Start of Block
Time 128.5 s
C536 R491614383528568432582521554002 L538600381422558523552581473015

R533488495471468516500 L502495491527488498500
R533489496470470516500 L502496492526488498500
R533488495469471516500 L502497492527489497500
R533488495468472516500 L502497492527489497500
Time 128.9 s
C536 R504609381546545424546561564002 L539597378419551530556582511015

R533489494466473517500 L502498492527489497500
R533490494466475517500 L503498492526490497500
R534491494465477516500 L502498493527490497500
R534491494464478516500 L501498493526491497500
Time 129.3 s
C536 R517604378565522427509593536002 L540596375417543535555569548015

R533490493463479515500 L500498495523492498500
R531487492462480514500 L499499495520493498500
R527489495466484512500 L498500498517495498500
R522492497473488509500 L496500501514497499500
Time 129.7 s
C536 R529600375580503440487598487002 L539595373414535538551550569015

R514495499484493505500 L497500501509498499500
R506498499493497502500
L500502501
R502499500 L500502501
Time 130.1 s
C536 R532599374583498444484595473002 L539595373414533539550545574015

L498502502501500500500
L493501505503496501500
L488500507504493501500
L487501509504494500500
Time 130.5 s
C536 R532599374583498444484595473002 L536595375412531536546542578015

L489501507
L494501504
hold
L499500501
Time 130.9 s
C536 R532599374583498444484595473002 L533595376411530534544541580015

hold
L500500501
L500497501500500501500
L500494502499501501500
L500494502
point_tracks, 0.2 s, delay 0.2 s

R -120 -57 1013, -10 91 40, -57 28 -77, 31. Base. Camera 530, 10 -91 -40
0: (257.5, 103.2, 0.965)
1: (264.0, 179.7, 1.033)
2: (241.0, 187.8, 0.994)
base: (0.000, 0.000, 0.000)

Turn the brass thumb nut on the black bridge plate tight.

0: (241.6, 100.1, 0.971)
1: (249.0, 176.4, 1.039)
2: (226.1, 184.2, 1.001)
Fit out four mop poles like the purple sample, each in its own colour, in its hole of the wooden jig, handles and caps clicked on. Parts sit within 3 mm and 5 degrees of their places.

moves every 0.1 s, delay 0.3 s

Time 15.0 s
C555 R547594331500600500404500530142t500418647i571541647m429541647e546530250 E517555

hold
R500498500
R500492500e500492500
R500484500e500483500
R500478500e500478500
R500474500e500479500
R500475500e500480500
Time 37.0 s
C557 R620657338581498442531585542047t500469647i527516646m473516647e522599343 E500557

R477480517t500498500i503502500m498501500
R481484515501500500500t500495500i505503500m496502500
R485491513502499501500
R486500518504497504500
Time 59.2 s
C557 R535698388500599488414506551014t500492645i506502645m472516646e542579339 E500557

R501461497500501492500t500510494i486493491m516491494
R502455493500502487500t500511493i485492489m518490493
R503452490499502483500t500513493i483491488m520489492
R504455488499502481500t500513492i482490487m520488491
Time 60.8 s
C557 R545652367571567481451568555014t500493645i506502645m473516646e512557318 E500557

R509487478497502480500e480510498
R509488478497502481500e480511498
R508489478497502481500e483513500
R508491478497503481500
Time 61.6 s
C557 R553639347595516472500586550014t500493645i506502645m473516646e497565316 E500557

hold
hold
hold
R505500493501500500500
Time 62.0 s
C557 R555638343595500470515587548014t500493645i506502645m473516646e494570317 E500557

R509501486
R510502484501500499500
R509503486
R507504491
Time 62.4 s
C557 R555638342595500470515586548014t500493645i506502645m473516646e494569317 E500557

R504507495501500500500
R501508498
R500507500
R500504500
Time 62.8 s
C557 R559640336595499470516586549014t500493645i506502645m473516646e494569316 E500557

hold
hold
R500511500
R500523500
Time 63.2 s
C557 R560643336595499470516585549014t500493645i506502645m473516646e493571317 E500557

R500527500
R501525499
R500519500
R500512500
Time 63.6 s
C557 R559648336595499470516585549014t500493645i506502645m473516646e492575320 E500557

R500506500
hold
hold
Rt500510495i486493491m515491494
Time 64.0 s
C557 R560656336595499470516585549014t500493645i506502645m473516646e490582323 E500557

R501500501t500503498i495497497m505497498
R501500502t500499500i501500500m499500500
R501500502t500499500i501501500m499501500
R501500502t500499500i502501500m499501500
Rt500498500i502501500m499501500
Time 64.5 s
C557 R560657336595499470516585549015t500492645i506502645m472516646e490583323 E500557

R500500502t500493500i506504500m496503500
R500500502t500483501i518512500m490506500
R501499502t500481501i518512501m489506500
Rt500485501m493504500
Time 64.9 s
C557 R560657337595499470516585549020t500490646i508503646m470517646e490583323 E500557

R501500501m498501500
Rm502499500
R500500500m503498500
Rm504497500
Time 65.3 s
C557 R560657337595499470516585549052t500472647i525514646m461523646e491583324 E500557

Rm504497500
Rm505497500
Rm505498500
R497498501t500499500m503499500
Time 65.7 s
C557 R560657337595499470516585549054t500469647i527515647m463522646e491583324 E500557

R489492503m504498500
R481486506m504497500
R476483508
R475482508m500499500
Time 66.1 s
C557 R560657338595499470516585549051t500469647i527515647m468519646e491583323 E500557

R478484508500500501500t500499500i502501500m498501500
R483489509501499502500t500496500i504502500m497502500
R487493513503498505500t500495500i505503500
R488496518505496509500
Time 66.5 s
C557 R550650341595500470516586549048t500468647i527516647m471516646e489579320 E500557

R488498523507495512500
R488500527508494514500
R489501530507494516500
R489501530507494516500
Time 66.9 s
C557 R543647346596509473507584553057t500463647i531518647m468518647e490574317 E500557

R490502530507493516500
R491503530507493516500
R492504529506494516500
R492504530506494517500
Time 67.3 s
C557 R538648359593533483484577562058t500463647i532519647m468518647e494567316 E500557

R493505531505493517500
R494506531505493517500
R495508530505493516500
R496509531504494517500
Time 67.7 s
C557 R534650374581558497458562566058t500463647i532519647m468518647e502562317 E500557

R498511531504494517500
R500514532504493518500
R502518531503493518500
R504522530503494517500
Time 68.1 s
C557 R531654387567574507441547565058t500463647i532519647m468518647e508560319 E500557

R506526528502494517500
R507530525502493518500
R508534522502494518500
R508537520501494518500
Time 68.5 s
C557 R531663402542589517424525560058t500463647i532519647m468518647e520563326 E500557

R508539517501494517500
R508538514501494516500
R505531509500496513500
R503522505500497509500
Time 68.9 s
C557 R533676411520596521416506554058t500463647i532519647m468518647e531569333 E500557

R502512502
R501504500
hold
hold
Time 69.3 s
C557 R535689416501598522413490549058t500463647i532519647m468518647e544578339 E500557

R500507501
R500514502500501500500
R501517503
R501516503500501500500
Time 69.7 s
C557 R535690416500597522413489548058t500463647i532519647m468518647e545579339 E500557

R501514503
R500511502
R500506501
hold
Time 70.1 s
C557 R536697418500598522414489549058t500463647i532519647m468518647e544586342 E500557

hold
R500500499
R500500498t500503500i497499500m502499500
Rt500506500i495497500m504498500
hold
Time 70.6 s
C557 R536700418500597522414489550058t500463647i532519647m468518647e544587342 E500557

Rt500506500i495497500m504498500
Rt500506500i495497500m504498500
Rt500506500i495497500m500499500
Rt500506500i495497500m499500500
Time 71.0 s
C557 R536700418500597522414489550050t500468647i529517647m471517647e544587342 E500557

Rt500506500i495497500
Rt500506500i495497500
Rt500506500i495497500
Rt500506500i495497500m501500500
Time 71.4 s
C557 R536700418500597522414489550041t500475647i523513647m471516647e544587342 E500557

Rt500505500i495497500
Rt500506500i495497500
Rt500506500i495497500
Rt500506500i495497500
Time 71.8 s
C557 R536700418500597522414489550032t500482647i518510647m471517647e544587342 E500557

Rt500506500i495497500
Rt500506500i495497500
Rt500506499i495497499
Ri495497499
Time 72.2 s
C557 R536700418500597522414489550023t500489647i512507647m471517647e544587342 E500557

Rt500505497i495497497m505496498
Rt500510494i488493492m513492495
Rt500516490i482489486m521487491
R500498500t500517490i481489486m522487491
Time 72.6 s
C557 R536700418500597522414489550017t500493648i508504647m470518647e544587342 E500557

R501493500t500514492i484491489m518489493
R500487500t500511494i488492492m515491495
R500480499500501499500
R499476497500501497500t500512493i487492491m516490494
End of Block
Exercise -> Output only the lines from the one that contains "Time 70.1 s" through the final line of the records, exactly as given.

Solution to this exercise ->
Time 70.1 s
C557 R536697418500598522414489549058t500463647i532519647m468518647e544586342 E500557

hold
R500500499
R500500498t500503500i497499500m502499500
Rt500506500i495497500m504498500
hold
Time 70.6 s
C557 R536700418500597522414489550058t500463647i532519647m468518647e544587342 E500557

Rt500506500i495497500m504498500
Rt500506500i495497500m504498500
Rt500506500i495497500m500499500
Rt500506500i495497500m499500500
Time 71.0 s
C557 R536700418500597522414489550050t500468647i529517647m471517647e544587342 E500557

Rt500506500i495497500
Rt500506500i495497500
Rt500506500i495497500
Rt500506500i495497500m501500500
Time 71.4 s
C557 R536700418500597522414489550041t500475647i523513647m471516647e544587342 E500557

Rt500505500i495497500
Rt500506500i495497500
Rt500506500i495497500
Rt500506500i495497500
Time 71.8 s
C557 R536700418500597522414489550032t500482647i518510647m471517647e544587342 E500557

Rt500506500i495497500
Rt500506500i495497500
Rt500506499i495497499
Ri495497499
Time 72.2 s
C557 R536700418500597522414489550023t500489647i512507647m471517647e544587342 E500557

Rt500505497i495497497m505496498
Rt500510494i488493492m513492495
Rt500516490i482489486m521487491
R500498500t500517490i481489486m522487491
Time 72.6 s
C557 R536700418500597522414489550017t500493648i508504647m470518647e544587342 E500557

R501493500t500514492i484491489m518489493
R500487500t500511494i488492492m515491495
R500480499500501499500
R499476497500501497500t500512493i487492491m516490494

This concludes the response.